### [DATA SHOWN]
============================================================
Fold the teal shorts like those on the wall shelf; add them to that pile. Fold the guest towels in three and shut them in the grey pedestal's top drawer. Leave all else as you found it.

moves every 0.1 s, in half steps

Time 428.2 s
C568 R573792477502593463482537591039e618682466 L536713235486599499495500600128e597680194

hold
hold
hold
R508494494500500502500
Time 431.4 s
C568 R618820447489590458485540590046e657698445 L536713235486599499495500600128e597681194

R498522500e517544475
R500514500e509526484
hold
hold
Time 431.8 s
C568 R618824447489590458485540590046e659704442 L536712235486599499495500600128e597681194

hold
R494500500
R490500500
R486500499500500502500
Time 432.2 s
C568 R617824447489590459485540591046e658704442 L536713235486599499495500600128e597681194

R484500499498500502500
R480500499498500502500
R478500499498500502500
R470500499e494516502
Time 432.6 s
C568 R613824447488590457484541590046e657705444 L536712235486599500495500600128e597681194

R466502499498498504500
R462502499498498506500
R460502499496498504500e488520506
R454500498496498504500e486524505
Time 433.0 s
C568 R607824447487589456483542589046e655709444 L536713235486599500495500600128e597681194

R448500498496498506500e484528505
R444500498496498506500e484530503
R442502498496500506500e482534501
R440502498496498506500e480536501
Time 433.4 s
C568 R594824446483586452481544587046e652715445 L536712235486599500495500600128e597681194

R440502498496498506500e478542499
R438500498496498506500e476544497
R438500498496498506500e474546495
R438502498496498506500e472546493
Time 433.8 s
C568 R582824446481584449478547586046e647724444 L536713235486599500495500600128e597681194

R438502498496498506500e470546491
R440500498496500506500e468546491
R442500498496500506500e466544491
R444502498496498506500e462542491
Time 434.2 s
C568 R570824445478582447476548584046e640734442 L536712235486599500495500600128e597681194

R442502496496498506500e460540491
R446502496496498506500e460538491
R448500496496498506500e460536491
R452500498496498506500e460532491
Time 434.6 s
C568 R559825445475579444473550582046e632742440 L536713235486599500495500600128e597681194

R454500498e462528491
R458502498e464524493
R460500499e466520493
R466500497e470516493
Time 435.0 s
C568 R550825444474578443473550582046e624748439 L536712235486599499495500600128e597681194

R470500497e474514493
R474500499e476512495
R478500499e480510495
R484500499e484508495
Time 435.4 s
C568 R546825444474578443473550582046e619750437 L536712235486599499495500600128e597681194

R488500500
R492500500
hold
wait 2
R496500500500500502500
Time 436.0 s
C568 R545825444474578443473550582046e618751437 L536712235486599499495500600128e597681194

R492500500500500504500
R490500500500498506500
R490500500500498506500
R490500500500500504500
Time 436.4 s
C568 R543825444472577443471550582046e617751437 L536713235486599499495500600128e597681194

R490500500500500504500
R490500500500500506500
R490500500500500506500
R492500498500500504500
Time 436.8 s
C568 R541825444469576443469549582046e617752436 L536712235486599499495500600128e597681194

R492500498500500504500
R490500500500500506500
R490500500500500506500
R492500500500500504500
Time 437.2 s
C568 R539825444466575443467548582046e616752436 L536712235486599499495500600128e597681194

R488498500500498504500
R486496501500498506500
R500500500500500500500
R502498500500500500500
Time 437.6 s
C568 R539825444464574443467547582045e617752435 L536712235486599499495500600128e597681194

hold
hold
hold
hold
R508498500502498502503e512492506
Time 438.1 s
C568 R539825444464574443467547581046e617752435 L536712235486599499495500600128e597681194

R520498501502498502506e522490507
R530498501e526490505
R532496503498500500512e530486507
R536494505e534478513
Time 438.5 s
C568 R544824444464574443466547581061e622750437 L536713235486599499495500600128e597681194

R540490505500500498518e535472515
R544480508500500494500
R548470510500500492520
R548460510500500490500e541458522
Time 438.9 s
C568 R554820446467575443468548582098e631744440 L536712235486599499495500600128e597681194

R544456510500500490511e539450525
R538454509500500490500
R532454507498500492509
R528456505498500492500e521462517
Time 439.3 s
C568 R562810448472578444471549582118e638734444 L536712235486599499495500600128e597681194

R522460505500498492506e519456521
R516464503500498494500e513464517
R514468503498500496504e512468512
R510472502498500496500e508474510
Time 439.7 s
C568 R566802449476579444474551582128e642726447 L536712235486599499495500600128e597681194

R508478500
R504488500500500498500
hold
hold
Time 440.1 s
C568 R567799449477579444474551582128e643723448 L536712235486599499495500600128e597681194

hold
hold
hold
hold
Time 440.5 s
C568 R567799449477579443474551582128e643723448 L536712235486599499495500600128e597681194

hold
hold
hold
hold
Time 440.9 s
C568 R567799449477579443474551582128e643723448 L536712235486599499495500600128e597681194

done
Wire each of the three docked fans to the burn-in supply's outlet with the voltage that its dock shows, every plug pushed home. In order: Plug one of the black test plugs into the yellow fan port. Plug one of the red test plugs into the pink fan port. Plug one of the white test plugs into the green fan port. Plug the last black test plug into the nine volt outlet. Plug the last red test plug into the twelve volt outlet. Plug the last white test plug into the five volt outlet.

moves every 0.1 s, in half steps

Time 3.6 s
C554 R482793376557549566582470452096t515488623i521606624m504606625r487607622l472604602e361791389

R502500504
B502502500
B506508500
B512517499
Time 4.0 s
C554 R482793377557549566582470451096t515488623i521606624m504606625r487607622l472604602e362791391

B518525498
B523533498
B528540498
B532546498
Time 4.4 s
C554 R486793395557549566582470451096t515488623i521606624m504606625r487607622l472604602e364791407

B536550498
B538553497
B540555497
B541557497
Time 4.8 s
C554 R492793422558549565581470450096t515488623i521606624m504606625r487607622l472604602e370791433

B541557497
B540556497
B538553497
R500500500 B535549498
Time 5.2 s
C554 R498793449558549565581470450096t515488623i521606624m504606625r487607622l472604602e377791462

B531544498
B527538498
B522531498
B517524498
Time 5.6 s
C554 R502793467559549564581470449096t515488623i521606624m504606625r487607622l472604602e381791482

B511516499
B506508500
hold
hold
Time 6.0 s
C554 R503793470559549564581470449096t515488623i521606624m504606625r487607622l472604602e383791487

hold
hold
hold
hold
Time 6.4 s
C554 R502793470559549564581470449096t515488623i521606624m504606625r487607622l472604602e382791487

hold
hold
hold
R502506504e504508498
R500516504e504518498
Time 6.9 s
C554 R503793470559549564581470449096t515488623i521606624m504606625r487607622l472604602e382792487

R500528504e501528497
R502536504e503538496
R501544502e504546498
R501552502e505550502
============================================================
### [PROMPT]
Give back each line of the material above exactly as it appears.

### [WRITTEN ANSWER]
Fold the teal shorts like those on the wall shelf; add them to that pile. Fold the guest towels in three and shut them in the grey pedestal's top drawer. Leave all else as you found it.

moves every 0.1 s, in half steps

Time 428.2 s
C568 R573792477502593463482537591039e618682466 L536713235486599499495500600128e597680194

hold
hold
hold
R508494494500500502500
Time 431.4 s
C568 R618820447489590458485540590046e657698445 L536713235486599499495500600128e597681194

R498522500e517544475
R500514500e509526484
hold
hold
Time 431.8 s
C568 R618824447489590458485540590046e659704442 L536712235486599499495500600128e597681194

hold
R494500500
R490500500
R486500499500500502500
Time 432.2 s
C568 R617824447489590459485540591046e658704442 L536713235486599499495500600128e597681194

R484500499498500502500
R480500499498500502500
R478500499498500502500
R470500499e494516502
Time 432.6 s
C568 R613824447488590457484541590046e657705444 L536712235486599500495500600128e597681194

R466502499498498504500
R462502499498498506500
R460502499496498504500e488520506
R454500498496498504500e486524505
Time 433.0 s
C568 R607824447487589456483542589046e655709444 L536713235486599500495500600128e597681194

R448500498496498506500e484528505
R444500498496498506500e484530503
R442502498496500506500e482534501
R440502498496498506500e480536501
Time 433.4 s
C568 R594824446483586452481544587046e652715445 L536712235486599500495500600128e597681194

R440502498496498506500e478542499
R438500498496498506500e476544497
R438500498496498506500e474546495
R438502498496498506500e472546493
Time 433.8 s
C568 R582824446481584449478547586046e647724444 L536713235486599500495500600128e597681194

R438502498496498506500e470546491
R440500498496500506500e468546491
R442500498496500506500e466544491
R444502498496498506500e462542491
Time 434.2 s
C568 R570824445478582447476548584046e640734442 L536712235486599500495500600128e597681194

R442502496496498506500e460540491
R446502496496498506500e460538491
R448500496496498506500e460536491
R452500498496498506500e460532491
Time 434.6 s
C568 R559825445475579444473550582046e632742440 L536713235486599500495500600128e597681194

R454500498e462528491
R458502498e464524493
R460500499e466520493
R466500497e470516493
Time 435.0 s
C568 R550825444474578443473550582046e624748439 L536712235486599499495500600128e597681194

R470500497e474514493
R474500499e476512495
R478500499e480510495
R484500499e484508495
Time 435.4 s
C568 R546825444474578443473550582046e619750437 L536712235486599499495500600128e597681194

R488500500
R492500500
hold
wait 2
R496500500500500502500
Time 436.0 s
C568 R545825444474578443473550582046e618751437 L536712235486599499495500600128e597681194

R492500500500500504500
R490500500500498506500
R490500500500498506500
R490500500500500504500
Time 436.4 s
C568 R543825444472577443471550582046e617751437 L536713235486599499495500600128e597681194

R490500500500500504500
R490500500500500506500
R490500500500500506500
R492500498500500504500
Time 436.8 s
C568 R541825444469576443469549582046e617752436 L536712235486599499495500600128e597681194

R492500498500500504500
R490500500500500506500
R490500500500500506500
R492500500500500504500
Time 437.2 s
C568 R539825444466575443467548582046e616752436 L536712235486599499495500600128e597681194

R488498500500498504500
R486496501500498506500
R500500500500500500500
R502498500500500500500
Time 437.6 s
C568 R539825444464574443467547582045e617752435 L536712235486599499495500600128e597681194

hold
hold
hold
hold
R508498500502498502503e512492506
Time 438.1 s
C568 R539825444464574443467547581046e617752435 L536712235486599499495500600128e597681194

R520498501502498502506e522490507
R530498501e526490505
R532496503498500500512e530486507
R536494505e534478513
Time 438.5 s
C568 R544824444464574443466547581061e622750437 L536713235486599499495500600128e597681194

R540490505500500498518e535472515
R544480508500500494500
R548470510500500492520
R548460510500500490500e541458522
Time 438.9 s
C568 R554820446467575443468548582098e631744440 L536712235486599499495500600128e597681194

R544456510500500490511e539450525
R538454509500500490500
R532454507498500492509
R528456505498500492500e521462517
Time 439.3 s
C568 R562810448472578444471549582118e638734444 L536712235486599499495500600128e597681194

R522460505500498492506e519456521
R516464503500498494500e513464517
R514468503498500496504e512468512
R510472502498500496500e508474510
Time 439.7 s
C568 R566802449476579444474551582128e642726447 L536712235486599499495500600128e597681194

R508478500
R504488500500500498500
hold
hold
Time 440.1 s
C568 R567799449477579444474551582128e643723448 L536712235486599499495500600128e597681194

hold
hold
hold
hold
Time 440.5 s
C568 R567799449477579443474551582128e643723448 L536712235486599499495500600128e597681194

hold
hold
hold
hold
Time 440.9 s
C568 R567799449477579443474551582128e643723448 L536712235486599499495500600128e597681194

done
Wire each of the three docked fans to the burn-in supply's outlet with the voltage that its dock shows, every plug pushed home. In order: Plug one of the black test plugs into the yellow fan port. Plug one of the red test plugs into the pink fan port. Plug one of the white test plugs into the green fan port. Plug the last black test plug into the nine volt outlet. Plug the last red test plug into the twelve volt outlet. Plug the last white test plug into the five volt outlet.

moves every 0.1 s, in half steps

Time 3.6 s
C554 R482793376557549566582470452096t515488623i521606624m504606625r487607622l472604602e361791389

R502500504
B502502500
B506508500
B512517499
Time 4.0 s
C554 R482793377557549566582470451096t515488623i521606624m504606625r487607622l472604602e362791391

B518525498
B523533498
B528540498
B532546498
Time 4.4 s
C554 R486793395557549566582470451096t515488623i521606624m504606625r487607622l472604602e364791407

B536550498
B538553497
B540555497
B541557497
Time 4.8 s
C554 R492793422558549565581470450096t515488623i521606624m504606625r487607622l472604602e370791433

B541557497
B540556497
B538553497
R500500500 B535549498
Time 5.2 s
C554 R498793449558549565581470450096t515488623i521606624m504606625r487607622l472604602e377791462

B531544498
B527538498
B522531498
B517524498
Time 5.6 s
C554 R502793467559549564581470449096t515488623i521606624m504606625r487607622l472604602e381791482

B511516499
B506508500
hold
hold
Time 6.0 s
C554 R503793470559549564581470449096t515488623i521606624m504606625r487607622l472604602e383791487

hold
hold
hold
hold
Time 6.4 s
C554 R502793470559549564581470449096t515488623i521606624m504606625r487607622l472604602e382791487

hold
hold
hold
R502506504e504508498
R500516504e504518498
Time 6.9 s
C554 R503793470559549564581470449096t515488623i521606624m504606625r487607622l472604602e382792487

R500528504e501528497
R502536504e503538496
R501544502e504546498
R501552502e505550502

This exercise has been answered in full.